Aprovada pelo Conselho Nacional de Educação (CNE) em dezembro de 2017, a Base Nacional Comum Curricular (BNCC) deve ser implementada nas escolas de educação básica e ensino fundamental de todo o país em até três anos. No entanto, isso não significa que o debate em torno do texto que serve de parâmetro para os currículos estaduais, tenha terminado. 
 
A Mind Lab, empresa que atua na formação de profissionais da educação e propostas de ensino em sala de aula, sediou, na última quarta-feira (14) em São Paulo, o workshop “O novo jogo da BNCC e a prática nas escolas”, evento que discutiu o impacto da base no processo pedagógico da educação brasileira. A formação de professores que se adaptem às mudanças e o caráter normativo que a BNCC traz em substituição aos Parâmetros Curriculares Nacionais (PCNs) estiveram entre os temas abordados.
 
Felipe de Oliveira Moura/Esp. CB

 
Elaborada em dois anos e meio, a BNCC foi muito debatida pela sociedade e por autoridades em educação. A primeira versão do texto recebeu mais de 12 milhões de propostas de emendas, formuladas por 310 mil pessoas. A segunda foi submetida a debates públicos, que contaram com a participação de 9 mil professores, gestores e técnicos de secretarias.
 
“A base versa sobre os direitos que, até então, não eram estabelecidos. O documento é o conjunto de referências que elenca os direitos e objetivos de aprendizado para as diferentes etapas do ensino básico”, afirmou César Callegari, presidente da Comissão de Elaboração da BNCC. 

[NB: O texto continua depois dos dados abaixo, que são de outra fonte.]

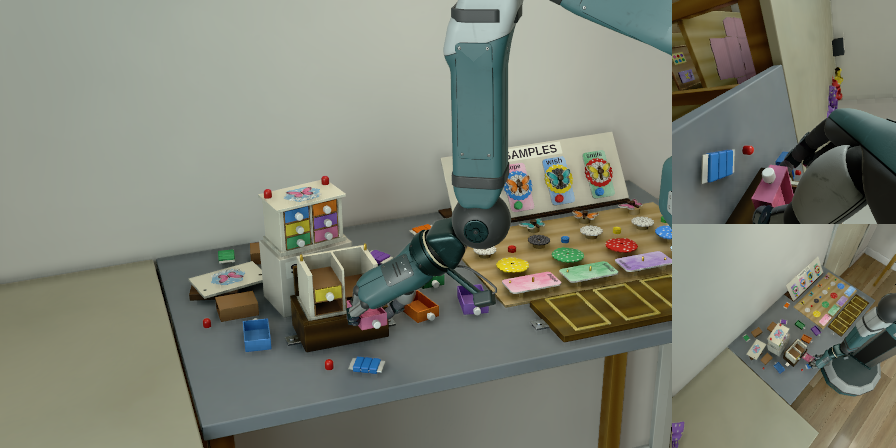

Destacando a importância da base como “carta náutica” de orientação para os gestores e demais responsáveis pela elaboração dos currículos escolares, César critica aqueles que enxergam no documento de 460 páginas, um material autoritário e único para todo o país. “A base não pode ser objeto de obediência, nem um currículo único e mínimo. É uma visão desumana e nada democrática, que não favorece o desenvolvimento do ser humano”, complementou. 
 
Se os alunos ganham em direitos de aprendizagem, os professores têm pela frente um grande desafio: adaptar-se aos novos conceitos propostos na base, cujo ponto principal são as dez competências gerais da BNCC, que tratam dos direitos de aprendizagem e desenvolvimento no âmbito pedagógico. 
 
Para Miguel Thompson, CEO do Instituto Singularidades e ex-consultor do Programa das Nações Unidas para o Desenvolvimento (PNUD), o grande desafio dos docentes é mudar a lógica focada apenas na exposição e na memorização para um processo mais prático. “Ele está mais acostumado com conceito, fatos e definições. Fazer essa mudança mental para trabalhar problemas e resolução deles via competência e habilidades vai ser o grande desafio”, afirmou. 
 
Saber ensinar os alunos a utilizar as tecnologias da informação e comunicação com criticidade é uma das tarefas para os mais de 2 milhões de professores que atuam na educação básica brasileira. Ainda visto como vilão por muitos docentes, o smartphone pode e deve se tornar aliado dos educadores, entende Miguel. “Se você não tem uma aula interessante ou uma ferramenta experimental, rapidamente o aluno vai se dispersar. Um dos desafios é construir metodologias adequadas ao uso do smartphone, ter avaliações on-line on time no meio da aula, para que o aluno seja impelido a usar isso no processo educativo”.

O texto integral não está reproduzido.